Metabolic syndrome was defined according to the US National Cholesterol Education Program Adult Treatment Panel III guidelines and modified as recommended in the latest American Heart Association/National Heart, Lung, and Blood Institute Scientific Statement [29] by adopting a lower cutoff for fasting glucose (5.6 mmol/L). Metabolic syndrome was defined as having 3 of the following metabolic risk factors: (1) central obesity (waist circumference >88 cm in women), (2) hypertriglyceridemia (fasting triglycerides >1.69 mmol/L, (3) low HDL cholesterol (fasting HDL<1.29 mmol/L in women), (4) glucose intolerance (fasting glucose >5.6 mmol/L, and (5) hypertension (sitting blood pressure 130/85 mm Hg obtained as a mean of two readings taken after resting for at least 10 minutes.

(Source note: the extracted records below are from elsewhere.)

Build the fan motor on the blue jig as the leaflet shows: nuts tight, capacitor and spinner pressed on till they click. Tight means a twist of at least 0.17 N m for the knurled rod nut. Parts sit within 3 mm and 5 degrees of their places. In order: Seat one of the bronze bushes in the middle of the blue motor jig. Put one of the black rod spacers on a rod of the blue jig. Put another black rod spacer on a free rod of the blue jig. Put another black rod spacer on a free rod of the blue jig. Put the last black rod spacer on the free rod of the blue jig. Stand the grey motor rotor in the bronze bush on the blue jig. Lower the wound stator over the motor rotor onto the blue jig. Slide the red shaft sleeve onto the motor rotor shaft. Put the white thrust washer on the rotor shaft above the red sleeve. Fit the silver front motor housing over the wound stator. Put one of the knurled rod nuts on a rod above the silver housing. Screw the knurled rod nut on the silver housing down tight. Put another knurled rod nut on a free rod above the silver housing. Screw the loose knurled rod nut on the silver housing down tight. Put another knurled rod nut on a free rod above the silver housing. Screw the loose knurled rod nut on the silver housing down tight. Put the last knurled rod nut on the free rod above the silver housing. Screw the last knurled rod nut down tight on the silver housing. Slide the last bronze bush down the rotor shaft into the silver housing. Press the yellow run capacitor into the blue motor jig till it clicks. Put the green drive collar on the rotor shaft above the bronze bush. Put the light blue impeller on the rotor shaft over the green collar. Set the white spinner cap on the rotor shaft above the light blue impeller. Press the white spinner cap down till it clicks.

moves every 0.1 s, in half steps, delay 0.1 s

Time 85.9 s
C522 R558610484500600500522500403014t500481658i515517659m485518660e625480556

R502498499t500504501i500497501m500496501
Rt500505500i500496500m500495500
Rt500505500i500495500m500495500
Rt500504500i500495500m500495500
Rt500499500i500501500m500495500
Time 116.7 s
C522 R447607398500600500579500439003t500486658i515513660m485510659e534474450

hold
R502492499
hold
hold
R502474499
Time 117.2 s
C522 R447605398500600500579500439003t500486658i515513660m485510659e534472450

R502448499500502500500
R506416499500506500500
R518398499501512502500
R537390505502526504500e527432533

RNA Extraction and Real Time qPCR Analysis

Adipose tissue (SC and OM) samples were obtained at time of surgery and were immediately frozen in liquid nitrogen and kept at −80°C until used. All samples (maximum 100 mg) were homogenized in Qiazol (Qiagen Inc, Mississauga, ON, Canada) reagent. Total RNA was extracted from the homogenate according to RNeasy Plus Universal Mini Kit (Qiagen) manufacturer’s instructions. From the total amount, 0.1 µg of purified RNA was retro-transcribed to cDNA using QuantiTec Reverse Transcription Kit (Qiagen Inc., Mississauga, ON, Canada) for a final volume of 20 µL. Genomic DNA contamination was eliminated by DNase treatment included in QuantiTec Reverse Transcription Kit. For real-time PCR evaluation of gene expression, 1 µl of cDNA was used for each reaction. RT² SYBR Green qPCR Master Mix (Qiagen Inc., Mississauga, ON, Canada) was used and a 3-step PCR was performed using CFX9 Real-Time PCR Detection System (Bio-Rad Laboratories, Mississauga, ON, Canada), using the following protocol: an initial denaturation step at 10 min at 95°C, 39 cycles of 95°C for 15 sec, 55°C for 40 sec, 72°C for 30 sec was followed by final extension step of 95°C for 10 sec. Real time RT-PCR was performed to quantitate human C3 and C3aR relative to glyceraldehyde-3-phosphate dehydrogenase (GAPDH); as a housekeeping gene. The sequences of the primers used were: C3 (Hs_C3_2_SG, NM_000064, QuantiTect primer assay, Qiagen, Inc., Mississauga, ON, Canada), C3aR1-Right; 5′-AGCAGAGAAAGACGCCATTG-3′, C3aR1-Left; 5′-ACTGTGGCTAAGTGTGGGGA-3′, and GAPDH-Right; 5′- AATGAAGGGGTCATTGATGG-3′, GAPDH-Left; 5′- AAGGTGAAGGTCGGAGTCAA-3′ (Alpha-DNA, Montreal, Canada). For data analysis the ΔΔCt method was used, as performed with Bio-Rad CFX manager software version 1.5 (Bio-Rad laboratories, Mississauga, ON, Canada).

Statistical Analysis

All data are presented as mean ± standard error of the mean (sem). Normality of data was evaluated, and non-normally distributed data was log transformed prior to comparative analysis. Unpaired Student’s t-test, one-way ANOVA with linear trend or individual post-hoc tests, or 2-way ANOVA were used to evaluate differences for anthropometric, biochemical and gene expression parameters between different levels of obesity (N/Ow and Obese I, II and III groups) or between subcutaneous and omental adipose tissue (as indicated accordingly). Correlation analysis was evaluated by Pearson correlation test. Graph Pad Prism (San Diego, CA, USA) software program version 5.0 was used for graph and statistical analysis. P values <0.05 were considered to be statistically significant.

Results

Anthropometric and Biochemical Characteristics in Caucasian Women and Expression of C3 and C3aR in Subcutaneous and Omental Adipose Tissues

Altogether 140 women ranging from 21 to 69 years (mean age 42.5±0.8), with BMI from 19.5 to 78.9 kg/m² (mean BMI 43.0±1.1) were evaluated. The baseline anthropometric and biochemical characteristics are shown in Table 1. Expression of C3 and C3aR for all women in subcutaneous (SC) and omental (OM) tissues are shown in Figure 1A. While there was no overall difference in expression between OM and SC for C3, by contrast the levels of C3aR were much higher in SC (C3∶0.64±0.03 vs 0.77±0.07; p = NS and C3aR: 0.83±0.06 vs 2.11±0.26; p<0.0001, respectively). In addition, the ratio of SC relative to OM adipose tissue expression was much greater for C3aR than C3 (Figure 1A).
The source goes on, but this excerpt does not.